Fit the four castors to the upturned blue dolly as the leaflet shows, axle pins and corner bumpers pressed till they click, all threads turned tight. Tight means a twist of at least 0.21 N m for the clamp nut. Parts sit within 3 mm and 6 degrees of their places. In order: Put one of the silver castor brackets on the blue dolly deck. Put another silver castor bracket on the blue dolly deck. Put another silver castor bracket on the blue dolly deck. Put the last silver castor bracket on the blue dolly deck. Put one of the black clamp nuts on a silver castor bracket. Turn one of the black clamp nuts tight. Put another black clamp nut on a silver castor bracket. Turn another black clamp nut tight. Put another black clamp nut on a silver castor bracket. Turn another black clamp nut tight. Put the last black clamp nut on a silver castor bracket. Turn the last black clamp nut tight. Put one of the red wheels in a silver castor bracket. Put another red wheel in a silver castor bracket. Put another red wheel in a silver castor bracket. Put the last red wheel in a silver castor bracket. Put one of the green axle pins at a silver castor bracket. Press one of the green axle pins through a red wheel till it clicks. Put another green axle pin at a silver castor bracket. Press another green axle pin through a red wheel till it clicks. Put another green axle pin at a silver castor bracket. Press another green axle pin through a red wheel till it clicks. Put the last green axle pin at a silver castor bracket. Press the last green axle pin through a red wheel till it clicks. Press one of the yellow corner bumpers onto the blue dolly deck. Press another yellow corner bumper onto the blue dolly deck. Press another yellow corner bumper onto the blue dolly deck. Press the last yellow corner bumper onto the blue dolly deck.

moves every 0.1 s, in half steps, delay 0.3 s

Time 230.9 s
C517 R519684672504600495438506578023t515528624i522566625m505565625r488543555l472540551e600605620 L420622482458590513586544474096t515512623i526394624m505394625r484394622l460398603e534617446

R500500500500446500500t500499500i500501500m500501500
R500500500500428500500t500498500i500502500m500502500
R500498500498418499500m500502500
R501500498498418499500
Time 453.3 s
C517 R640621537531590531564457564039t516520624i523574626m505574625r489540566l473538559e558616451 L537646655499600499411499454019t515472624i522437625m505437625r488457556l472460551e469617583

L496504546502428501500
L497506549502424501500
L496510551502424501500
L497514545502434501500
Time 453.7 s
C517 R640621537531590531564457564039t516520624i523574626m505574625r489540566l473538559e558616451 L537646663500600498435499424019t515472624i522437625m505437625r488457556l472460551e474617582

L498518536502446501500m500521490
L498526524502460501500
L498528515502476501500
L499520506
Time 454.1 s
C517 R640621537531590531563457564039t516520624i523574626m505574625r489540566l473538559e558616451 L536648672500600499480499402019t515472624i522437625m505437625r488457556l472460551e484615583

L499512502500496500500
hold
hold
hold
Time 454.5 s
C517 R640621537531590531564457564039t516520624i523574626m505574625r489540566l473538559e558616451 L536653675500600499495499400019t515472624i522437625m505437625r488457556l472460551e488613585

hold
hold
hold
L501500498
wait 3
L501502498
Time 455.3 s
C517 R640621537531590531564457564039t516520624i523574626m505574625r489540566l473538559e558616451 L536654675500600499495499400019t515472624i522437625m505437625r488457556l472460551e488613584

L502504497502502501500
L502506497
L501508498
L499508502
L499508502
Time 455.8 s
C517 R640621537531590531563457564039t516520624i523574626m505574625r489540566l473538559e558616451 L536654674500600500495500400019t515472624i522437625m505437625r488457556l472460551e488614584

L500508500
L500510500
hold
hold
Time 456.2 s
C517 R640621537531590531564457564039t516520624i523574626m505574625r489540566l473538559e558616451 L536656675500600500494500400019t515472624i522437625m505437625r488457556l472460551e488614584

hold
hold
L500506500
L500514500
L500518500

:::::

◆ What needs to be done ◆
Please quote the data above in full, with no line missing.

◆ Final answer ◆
Fit the four castors to the upturned blue dolly as the leaflet shows, axle pins and corner bumpers pressed till they click, all threads turned tight. Tight means a twist of at least 0.21 N m for the clamp nut. Parts sit within 3 mm and 6 degrees of their places. In order: Put one of the silver castor brackets on the blue dolly deck. Put another silver castor bracket on the blue dolly deck. Put another silver castor bracket on the blue dolly deck. Put the last silver castor bracket on the blue dolly deck. Put one of the black clamp nuts on a silver castor bracket. Turn one of the black clamp nuts tight. Put another black clamp nut on a silver castor bracket. Turn another black clamp nut tight. Put another black clamp nut on a silver castor bracket. Turn another black clamp nut tight. Put the last black clamp nut on a silver castor bracket. Turn the last black clamp nut tight. Put one of the red wheels in a silver castor bracket. Put another red wheel in a silver castor bracket. Put another red wheel in a silver castor bracket. Put the last red wheel in a silver castor bracket. Put one of the green axle pins at a silver castor bracket. Press one of the green axle pins through a red wheel till it clicks. Put another green axle pin at a silver castor bracket. Press another green axle pin through a red wheel till it clicks. Put another green axle pin at a silver castor bracket. Press another green axle pin through a red wheel till it clicks. Put the last green axle pin at a silver castor bracket. Press the last green axle pin through a red wheel till it clicks. Press one of the yellow corner bumpers onto the blue dolly deck. Press another yellow corner bumper onto the blue dolly deck. Press another yellow corner bumper onto the blue dolly deck. Press the last yellow corner bumper onto the blue dolly deck.

moves every 0.1 s, in half steps, delay 0.3 s

Time 230.9 s
C517 R519684672504600495438506578023t515528624i522566625m505565625r488543555l472540551e600605620 L420622482458590513586544474096t515512623i526394624m505394625r484394622l460398603e534617446

R500500500500446500500t500499500i500501500m500501500
R500500500500428500500t500498500i500502500m500502500
R500498500498418499500m500502500
R501500498498418499500
Time 453.3 s
C517 R640621537531590531564457564039t516520624i523574626m505574625r489540566l473538559e558616451 L537646655499600499411499454019t515472624i522437625m505437625r488457556l472460551e469617583

L496504546502428501500
L497506549502424501500
L496510551502424501500
L497514545502434501500
Time 453.7 s
C517 R640621537531590531564457564039t516520624i523574626m505574625r489540566l473538559e558616451 L537646663500600498435499424019t515472624i522437625m505437625r488457556l472460551e474617582

L498518536502446501500m500521490
L498526524502460501500
L498528515502476501500
L499520506
Time 454.1 s
C517 R640621537531590531563457564039t516520624i523574626m505574625r489540566l473538559e558616451 L536648672500600499480499402019t515472624i522437625m505437625r488457556l472460551e484615583

L499512502500496500500
hold
hold
hold
Time 454.5 s
C517 R640621537531590531564457564039t516520624i523574626m505574625r489540566l473538559e558616451 L536653675500600499495499400019t515472624i522437625m505437625r488457556l472460551e488613585

hold
hold
hold
L501500498
wait 3
L501502498
Time 455.3 s
C517 R640621537531590531564457564039t516520624i523574626m505574625r489540566l473538559e558616451 L536654675500600499495499400019t515472624i522437625m505437625r488457556l472460551e488613584

L502504497502502501500
L502506497
L501508498
L499508502
L499508502
Time 455.8 s
C517 R640621537531590531563457564039t516520624i523574626m505574625r489540566l473538559e558616451 L536654674500600500495500400019t515472624i522437625m505437625r488457556l472460551e488614584

L500508500
L500510500
hold
hold
Time 456.2 s
C517 R640621537531590531564457564039t516520624i523574626m505574625r489540566l473538559e558616451 L536656675500600500494500400019t515472624i522437625m505437625r488457556l472460551e488614584

hold
hold
L500506500
L500514500
L500518500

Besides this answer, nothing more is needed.